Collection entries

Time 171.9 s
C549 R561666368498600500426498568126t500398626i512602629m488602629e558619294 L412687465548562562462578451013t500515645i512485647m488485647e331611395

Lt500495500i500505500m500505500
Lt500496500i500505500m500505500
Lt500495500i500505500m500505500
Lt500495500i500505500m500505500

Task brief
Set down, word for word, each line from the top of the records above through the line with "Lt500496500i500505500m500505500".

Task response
Time 171.9 s
C549 R561666368498600500426498568126t500398626i512602629m488602629e558619294 L412687465548562562462578451013t500515645i512485647m488485647e331611395

Lt500495500i500505500m500505500
Lt500496500i500505500m500505500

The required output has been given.